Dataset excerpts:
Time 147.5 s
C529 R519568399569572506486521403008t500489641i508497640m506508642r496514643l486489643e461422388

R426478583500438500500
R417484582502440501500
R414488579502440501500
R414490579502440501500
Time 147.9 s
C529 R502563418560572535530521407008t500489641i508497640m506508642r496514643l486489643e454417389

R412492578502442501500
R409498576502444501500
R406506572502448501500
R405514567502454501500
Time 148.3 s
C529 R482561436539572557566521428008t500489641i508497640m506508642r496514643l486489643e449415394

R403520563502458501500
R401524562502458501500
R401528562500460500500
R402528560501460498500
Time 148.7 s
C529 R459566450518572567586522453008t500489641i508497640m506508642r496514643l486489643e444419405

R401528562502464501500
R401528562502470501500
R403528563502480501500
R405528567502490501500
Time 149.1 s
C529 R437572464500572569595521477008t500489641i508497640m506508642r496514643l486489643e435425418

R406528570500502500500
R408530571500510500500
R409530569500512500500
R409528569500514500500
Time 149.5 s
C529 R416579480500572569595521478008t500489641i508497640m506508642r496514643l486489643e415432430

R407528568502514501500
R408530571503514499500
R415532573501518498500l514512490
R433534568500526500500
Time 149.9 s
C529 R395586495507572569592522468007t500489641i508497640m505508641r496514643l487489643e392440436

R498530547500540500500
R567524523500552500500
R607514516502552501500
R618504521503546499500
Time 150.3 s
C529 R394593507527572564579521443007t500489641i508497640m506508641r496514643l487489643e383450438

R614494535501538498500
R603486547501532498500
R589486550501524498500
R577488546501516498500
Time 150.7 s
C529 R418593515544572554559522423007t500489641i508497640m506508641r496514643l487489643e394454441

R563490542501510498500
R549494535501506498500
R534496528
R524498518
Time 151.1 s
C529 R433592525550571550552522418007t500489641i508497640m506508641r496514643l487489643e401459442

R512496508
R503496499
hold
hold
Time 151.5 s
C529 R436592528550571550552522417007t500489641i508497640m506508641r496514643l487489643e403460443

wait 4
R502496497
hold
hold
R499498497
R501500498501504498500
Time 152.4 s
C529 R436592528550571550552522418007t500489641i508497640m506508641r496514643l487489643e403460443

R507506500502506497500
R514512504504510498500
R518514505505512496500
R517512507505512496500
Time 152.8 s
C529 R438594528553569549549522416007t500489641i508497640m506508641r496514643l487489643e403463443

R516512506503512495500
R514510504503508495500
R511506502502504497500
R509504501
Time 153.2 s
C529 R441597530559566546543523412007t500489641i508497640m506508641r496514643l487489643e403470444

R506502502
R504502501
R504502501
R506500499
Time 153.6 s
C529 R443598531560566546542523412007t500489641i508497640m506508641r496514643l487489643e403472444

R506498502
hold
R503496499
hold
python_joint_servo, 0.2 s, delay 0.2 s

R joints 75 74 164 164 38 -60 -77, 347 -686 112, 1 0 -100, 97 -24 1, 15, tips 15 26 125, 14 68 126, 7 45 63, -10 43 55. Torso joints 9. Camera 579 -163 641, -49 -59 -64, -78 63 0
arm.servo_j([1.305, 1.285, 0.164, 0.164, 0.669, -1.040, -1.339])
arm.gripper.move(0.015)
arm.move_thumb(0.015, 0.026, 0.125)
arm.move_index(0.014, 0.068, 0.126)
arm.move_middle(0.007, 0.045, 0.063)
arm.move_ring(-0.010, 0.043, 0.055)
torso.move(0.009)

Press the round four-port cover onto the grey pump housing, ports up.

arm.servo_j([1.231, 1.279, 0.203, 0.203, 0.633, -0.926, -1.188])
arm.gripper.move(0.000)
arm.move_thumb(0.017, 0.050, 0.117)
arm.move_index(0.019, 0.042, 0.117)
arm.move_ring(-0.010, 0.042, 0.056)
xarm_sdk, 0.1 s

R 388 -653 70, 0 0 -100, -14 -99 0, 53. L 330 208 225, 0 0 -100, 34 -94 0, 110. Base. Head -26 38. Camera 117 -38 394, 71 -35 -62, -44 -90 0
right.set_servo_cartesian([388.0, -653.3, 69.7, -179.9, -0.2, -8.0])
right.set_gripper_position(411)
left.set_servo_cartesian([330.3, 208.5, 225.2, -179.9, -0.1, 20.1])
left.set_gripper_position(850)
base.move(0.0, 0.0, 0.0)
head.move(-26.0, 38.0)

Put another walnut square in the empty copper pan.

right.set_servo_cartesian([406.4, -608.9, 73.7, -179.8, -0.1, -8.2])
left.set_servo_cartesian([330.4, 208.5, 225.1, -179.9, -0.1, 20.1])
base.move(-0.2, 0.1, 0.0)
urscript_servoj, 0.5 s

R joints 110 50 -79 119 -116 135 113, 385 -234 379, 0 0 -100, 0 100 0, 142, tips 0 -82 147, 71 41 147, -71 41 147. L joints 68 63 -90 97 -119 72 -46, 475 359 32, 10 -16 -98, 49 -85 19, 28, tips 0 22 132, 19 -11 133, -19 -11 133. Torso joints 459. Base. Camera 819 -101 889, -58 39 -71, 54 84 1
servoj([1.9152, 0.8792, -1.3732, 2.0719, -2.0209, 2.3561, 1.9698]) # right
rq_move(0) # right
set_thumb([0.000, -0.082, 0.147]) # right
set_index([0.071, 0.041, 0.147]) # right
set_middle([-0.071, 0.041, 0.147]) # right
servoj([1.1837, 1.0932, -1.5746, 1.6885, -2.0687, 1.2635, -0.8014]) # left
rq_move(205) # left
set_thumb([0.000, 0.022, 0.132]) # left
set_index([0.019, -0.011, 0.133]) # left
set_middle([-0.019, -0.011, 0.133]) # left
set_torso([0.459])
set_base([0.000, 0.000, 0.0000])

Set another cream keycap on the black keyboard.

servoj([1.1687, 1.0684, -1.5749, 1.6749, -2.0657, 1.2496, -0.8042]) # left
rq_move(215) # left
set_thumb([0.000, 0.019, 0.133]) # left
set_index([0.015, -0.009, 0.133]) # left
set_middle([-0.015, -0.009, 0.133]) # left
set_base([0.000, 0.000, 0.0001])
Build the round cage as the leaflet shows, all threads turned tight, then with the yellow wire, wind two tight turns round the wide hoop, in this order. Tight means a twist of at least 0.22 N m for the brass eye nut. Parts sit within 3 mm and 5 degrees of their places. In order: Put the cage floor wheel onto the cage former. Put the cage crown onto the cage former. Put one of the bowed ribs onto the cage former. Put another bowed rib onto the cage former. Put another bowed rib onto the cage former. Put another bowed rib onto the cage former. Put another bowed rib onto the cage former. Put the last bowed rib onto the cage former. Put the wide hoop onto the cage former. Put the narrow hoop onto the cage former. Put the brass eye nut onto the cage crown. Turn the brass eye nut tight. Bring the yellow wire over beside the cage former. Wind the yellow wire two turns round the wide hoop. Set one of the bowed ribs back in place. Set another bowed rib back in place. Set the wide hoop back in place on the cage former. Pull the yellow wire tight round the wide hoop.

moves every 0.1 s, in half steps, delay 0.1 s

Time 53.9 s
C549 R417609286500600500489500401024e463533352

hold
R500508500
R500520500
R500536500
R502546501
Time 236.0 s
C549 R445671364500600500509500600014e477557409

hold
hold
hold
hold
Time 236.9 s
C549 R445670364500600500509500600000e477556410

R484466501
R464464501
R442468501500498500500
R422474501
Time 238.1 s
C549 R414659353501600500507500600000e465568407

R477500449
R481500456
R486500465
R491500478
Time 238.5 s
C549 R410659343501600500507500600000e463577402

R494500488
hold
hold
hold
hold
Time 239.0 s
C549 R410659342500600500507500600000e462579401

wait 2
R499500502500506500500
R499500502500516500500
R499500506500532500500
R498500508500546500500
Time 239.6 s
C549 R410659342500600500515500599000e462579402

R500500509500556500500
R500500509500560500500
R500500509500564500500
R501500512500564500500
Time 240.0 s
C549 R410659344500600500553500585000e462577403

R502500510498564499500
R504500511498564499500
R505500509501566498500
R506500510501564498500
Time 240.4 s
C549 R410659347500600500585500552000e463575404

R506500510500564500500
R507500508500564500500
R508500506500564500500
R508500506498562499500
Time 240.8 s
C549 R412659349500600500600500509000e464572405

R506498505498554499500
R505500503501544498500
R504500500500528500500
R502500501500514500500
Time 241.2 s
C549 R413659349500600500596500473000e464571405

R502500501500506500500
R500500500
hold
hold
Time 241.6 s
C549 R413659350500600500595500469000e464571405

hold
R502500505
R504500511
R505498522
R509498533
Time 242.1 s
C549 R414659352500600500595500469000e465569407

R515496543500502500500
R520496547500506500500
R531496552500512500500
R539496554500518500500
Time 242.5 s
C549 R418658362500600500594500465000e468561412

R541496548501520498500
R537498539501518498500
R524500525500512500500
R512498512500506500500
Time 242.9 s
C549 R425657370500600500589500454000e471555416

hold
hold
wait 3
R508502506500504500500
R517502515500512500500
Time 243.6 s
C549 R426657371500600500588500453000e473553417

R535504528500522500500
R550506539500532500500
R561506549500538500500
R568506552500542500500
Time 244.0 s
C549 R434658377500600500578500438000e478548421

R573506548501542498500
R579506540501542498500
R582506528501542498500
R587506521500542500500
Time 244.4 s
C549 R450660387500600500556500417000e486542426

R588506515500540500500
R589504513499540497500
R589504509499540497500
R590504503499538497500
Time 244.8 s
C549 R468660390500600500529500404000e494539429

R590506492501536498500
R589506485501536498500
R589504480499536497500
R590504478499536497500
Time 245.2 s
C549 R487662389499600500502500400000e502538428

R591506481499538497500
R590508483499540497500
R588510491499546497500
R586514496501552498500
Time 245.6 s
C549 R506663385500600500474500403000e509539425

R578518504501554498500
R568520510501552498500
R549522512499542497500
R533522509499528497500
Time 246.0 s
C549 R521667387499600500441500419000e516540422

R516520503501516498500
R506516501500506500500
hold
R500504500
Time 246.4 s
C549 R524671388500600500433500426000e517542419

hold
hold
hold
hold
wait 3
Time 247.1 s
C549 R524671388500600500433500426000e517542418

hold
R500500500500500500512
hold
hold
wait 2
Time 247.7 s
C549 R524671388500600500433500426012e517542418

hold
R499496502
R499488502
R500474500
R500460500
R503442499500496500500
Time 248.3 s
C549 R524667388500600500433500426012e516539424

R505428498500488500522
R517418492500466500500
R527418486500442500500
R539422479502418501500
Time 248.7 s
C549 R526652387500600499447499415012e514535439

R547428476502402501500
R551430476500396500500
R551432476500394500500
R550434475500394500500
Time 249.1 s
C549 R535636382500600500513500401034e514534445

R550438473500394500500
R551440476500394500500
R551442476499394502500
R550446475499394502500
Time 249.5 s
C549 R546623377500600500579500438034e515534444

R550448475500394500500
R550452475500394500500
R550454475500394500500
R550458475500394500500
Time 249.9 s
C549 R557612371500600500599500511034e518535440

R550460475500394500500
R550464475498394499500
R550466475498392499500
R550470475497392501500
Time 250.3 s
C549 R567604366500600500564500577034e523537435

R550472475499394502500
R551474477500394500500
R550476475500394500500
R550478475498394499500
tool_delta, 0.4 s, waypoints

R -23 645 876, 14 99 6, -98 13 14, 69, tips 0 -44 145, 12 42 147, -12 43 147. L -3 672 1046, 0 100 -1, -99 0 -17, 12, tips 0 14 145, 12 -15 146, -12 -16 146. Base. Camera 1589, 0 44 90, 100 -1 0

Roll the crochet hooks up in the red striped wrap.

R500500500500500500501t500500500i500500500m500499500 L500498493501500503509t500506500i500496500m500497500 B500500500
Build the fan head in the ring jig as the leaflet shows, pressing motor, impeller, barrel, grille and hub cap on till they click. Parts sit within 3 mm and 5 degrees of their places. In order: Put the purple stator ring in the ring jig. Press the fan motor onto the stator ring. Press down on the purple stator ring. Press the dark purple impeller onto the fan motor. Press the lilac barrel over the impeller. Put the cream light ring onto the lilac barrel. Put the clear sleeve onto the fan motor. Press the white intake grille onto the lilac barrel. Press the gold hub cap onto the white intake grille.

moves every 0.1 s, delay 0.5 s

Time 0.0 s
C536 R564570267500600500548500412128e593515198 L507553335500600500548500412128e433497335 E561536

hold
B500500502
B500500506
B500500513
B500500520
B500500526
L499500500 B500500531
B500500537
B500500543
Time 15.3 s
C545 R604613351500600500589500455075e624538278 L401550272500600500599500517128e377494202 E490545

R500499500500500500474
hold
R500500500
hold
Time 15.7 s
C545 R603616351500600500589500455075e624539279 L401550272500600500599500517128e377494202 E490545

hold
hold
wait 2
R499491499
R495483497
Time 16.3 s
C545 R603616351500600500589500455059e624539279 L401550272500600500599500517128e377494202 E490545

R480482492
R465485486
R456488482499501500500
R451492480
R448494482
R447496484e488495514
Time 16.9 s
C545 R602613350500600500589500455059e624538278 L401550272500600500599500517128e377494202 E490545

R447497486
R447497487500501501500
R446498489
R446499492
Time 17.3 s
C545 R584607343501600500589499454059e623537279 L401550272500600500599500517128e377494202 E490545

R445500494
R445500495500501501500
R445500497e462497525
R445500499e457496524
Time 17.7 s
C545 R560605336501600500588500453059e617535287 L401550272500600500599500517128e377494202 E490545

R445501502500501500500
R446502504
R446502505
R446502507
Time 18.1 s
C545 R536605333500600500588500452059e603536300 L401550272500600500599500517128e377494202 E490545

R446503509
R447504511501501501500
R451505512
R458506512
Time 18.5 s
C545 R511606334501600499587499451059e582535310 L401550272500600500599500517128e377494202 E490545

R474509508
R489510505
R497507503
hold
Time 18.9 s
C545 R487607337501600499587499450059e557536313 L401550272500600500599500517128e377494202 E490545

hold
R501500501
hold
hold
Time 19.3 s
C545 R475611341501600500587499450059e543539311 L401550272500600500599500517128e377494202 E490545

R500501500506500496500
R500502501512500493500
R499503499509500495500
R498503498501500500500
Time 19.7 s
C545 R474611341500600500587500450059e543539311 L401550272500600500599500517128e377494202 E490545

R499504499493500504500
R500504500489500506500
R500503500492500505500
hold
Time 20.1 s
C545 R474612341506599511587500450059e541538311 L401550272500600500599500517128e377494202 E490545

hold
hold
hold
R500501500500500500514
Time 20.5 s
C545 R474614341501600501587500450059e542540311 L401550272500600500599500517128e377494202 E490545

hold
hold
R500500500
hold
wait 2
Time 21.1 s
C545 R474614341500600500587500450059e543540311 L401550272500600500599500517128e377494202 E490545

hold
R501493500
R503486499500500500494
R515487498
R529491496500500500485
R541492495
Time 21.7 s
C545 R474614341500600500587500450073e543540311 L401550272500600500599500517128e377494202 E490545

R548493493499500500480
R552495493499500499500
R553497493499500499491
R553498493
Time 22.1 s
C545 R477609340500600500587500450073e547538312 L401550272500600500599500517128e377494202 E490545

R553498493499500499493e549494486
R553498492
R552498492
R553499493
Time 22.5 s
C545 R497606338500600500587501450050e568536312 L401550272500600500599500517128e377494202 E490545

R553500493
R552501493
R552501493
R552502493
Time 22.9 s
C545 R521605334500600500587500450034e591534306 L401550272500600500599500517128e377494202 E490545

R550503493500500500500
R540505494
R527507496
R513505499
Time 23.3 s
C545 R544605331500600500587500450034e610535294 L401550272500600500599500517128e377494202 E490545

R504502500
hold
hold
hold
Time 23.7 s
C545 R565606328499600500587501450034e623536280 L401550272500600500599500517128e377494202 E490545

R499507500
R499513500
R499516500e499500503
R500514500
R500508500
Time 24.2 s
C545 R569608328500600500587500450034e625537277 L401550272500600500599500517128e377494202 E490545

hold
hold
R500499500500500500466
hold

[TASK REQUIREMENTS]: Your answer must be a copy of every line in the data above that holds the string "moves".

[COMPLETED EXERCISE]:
moves every 0.1 s, in half steps, delay 0.1 s
moves every 0.1 s, delay 0.5 s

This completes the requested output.